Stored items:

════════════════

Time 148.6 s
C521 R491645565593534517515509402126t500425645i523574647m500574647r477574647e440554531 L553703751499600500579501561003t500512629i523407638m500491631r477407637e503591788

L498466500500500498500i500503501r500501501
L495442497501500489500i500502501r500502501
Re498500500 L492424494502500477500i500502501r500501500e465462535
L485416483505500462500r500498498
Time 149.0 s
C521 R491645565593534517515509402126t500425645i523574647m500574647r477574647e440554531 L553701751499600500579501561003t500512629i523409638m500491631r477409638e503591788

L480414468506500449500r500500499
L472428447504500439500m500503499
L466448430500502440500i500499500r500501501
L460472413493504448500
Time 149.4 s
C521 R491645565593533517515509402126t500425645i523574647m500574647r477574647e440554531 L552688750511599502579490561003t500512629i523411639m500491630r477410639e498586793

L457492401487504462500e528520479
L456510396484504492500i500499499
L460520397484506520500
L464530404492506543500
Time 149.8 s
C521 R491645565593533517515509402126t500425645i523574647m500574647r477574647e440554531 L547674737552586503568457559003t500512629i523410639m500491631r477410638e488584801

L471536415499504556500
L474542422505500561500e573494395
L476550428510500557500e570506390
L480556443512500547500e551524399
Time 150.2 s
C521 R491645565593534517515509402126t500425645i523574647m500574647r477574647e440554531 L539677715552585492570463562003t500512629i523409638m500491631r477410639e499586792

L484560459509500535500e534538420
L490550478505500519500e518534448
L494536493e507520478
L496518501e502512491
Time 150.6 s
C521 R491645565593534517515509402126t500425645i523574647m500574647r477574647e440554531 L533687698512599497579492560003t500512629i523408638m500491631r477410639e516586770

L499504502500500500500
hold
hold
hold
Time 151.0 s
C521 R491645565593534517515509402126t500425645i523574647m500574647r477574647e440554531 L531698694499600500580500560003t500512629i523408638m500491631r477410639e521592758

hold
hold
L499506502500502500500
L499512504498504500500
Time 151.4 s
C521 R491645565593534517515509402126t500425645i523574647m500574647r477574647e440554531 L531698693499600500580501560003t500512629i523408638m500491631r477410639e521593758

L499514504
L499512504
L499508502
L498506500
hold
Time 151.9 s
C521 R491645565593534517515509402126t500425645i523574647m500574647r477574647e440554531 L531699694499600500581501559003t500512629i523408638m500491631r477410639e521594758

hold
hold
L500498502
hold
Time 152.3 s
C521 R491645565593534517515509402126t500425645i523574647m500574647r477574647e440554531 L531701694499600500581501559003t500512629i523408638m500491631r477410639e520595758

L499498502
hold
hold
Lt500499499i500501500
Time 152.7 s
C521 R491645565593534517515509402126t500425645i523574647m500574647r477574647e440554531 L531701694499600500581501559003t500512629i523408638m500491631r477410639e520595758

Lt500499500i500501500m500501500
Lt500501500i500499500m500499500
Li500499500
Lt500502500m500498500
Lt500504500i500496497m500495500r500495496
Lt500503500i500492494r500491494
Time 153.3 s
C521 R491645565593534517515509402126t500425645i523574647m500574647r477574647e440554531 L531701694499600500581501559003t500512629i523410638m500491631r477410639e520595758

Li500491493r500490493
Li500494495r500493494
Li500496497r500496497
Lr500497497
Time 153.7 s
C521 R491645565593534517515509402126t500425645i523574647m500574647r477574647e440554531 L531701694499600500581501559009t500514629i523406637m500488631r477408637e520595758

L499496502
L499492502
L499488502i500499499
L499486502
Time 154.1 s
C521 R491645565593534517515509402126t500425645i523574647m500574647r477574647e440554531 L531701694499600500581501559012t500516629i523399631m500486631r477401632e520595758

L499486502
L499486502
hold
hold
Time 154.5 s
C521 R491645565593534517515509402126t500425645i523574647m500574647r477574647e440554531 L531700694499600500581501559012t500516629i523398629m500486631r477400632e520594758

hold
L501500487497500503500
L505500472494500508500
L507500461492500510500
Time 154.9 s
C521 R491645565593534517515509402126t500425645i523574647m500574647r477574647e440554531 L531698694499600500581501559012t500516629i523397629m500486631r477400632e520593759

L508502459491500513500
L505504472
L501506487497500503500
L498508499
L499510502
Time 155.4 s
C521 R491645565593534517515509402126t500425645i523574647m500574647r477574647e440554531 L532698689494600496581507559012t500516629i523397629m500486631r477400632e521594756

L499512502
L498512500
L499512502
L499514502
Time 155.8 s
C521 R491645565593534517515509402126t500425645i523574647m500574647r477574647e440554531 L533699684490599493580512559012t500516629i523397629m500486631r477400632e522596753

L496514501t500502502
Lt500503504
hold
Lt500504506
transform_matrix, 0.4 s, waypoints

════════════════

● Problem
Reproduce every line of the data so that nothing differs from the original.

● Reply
Time 148.6 s
C521 R491645565593534517515509402126t500425645i523574647m500574647r477574647e440554531 L553703751499600500579501561003t500512629i523407638m500491631r477407637e503591788

L498466500500500498500i500503501r500501501
L495442497501500489500i500502501r500502501
Re498500500 L492424494502500477500i500502501r500501500e465462535
L485416483505500462500r500498498
Time 149.0 s
C521 R491645565593534517515509402126t500425645i523574647m500574647r477574647e440554531 L553701751499600500579501561003t500512629i523409638m500491631r477409638e503591788

L480414468506500449500r500500499
L472428447504500439500m500503499
L466448430500502440500i500499500r500501501
L460472413493504448500
Time 149.4 s
C521 R491645565593533517515509402126t500425645i523574647m500574647r477574647e440554531 L552688750511599502579490561003t500512629i523411639m500491630r477410639e498586793

L457492401487504462500e528520479
L456510396484504492500i500499499
L460520397484506520500
L464530404492506543500
Time 149.8 s
C521 R491645565593533517515509402126t500425645i523574647m500574647r477574647e440554531 L547674737552586503568457559003t500512629i523410639m500491631r477410638e488584801

L471536415499504556500
L474542422505500561500e573494395
L476550428510500557500e570506390
L480556443512500547500e551524399
Time 150.2 s
C521 R491645565593534517515509402126t500425645i523574647m500574647r477574647e440554531 L539677715552585492570463562003t500512629i523409638m500491631r477410639e499586792

L484560459509500535500e534538420
L490550478505500519500e518534448
L494536493e507520478
L496518501e502512491
Time 150.6 s
C521 R491645565593534517515509402126t500425645i523574647m500574647r477574647e440554531 L533687698512599497579492560003t500512629i523408638m500491631r477410639e516586770

L499504502500500500500
hold
hold
hold
Time 151.0 s
C521 R491645565593534517515509402126t500425645i523574647m500574647r477574647e440554531 L531698694499600500580500560003t500512629i523408638m500491631r477410639e521592758

hold
hold
L499506502500502500500
L499512504498504500500
Time 151.4 s
C521 R491645565593534517515509402126t500425645i523574647m500574647r477574647e440554531 L531698693499600500580501560003t500512629i523408638m500491631r477410639e521593758

L499514504
L499512504
L499508502
L498506500
hold
Time 151.9 s
C521 R491645565593534517515509402126t500425645i523574647m500574647r477574647e440554531 L531699694499600500581501559003t500512629i523408638m500491631r477410639e521594758

hold
hold
L500498502
hold
Time 152.3 s
C521 R491645565593534517515509402126t500425645i523574647m500574647r477574647e440554531 L531701694499600500581501559003t500512629i523408638m500491631r477410639e520595758

L499498502
hold
hold
Lt500499499i500501500
Time 152.7 s
C521 R491645565593534517515509402126t500425645i523574647m500574647r477574647e440554531 L531701694499600500581501559003t500512629i523408638m500491631r477410639e520595758

Lt500499500i500501500m500501500
Lt500501500i500499500m500499500
Li500499500
Lt500502500m500498500
Lt500504500i500496497m500495500r500495496
Lt500503500i500492494r500491494
Time 153.3 s
C521 R491645565593534517515509402126t500425645i523574647m500574647r477574647e440554531 L531701694499600500581501559003t500512629i523410638m500491631r477410639e520595758

Li500491493r500490493
Li500494495r500493494
Li500496497r500496497
Lr500497497
Time 153.7 s
C521 R491645565593534517515509402126t500425645i523574647m500574647r477574647e440554531 L531701694499600500581501559009t500514629i523406637m500488631r477408637e520595758

L499496502
L499492502
L499488502i500499499
L499486502
Time 154.1 s
C521 R491645565593534517515509402126t500425645i523574647m500574647r477574647e440554531 L531701694499600500581501559012t500516629i523399631m500486631r477401632e520595758

L499486502
L499486502
hold
hold
Time 154.5 s
C521 R491645565593534517515509402126t500425645i523574647m500574647r477574647e440554531 L531700694499600500581501559012t500516629i523398629m500486631r477400632e520594758

hold
L501500487497500503500
L505500472494500508500
L507500461492500510500
Time 154.9 s
C521 R491645565593534517515509402126t500425645i523574647m500574647r477574647e440554531 L531698694499600500581501559012t500516629i523397629m500486631r477400632e520593759

L508502459491500513500
L505504472
L501506487497500503500
L498508499
L499510502
Time 155.4 s
C521 R491645565593534517515509402126t500425645i523574647m500574647r477574647e440554531 L532698689494600496581507559012t500516629i523397629m500486631r477400632e521594756

L499512502
L498512500
L499512502
L499514502
Time 155.8 s
C521 R491645565593534517515509402126t500425645i523574647m500574647r477574647e440554531 L533699684490599493580512559012t500516629i523397629m500486631r477400632e522596753

L496514501t500502502
Lt500503504
hold
Lt500504506
transform_matrix, 0.4 s, waypoints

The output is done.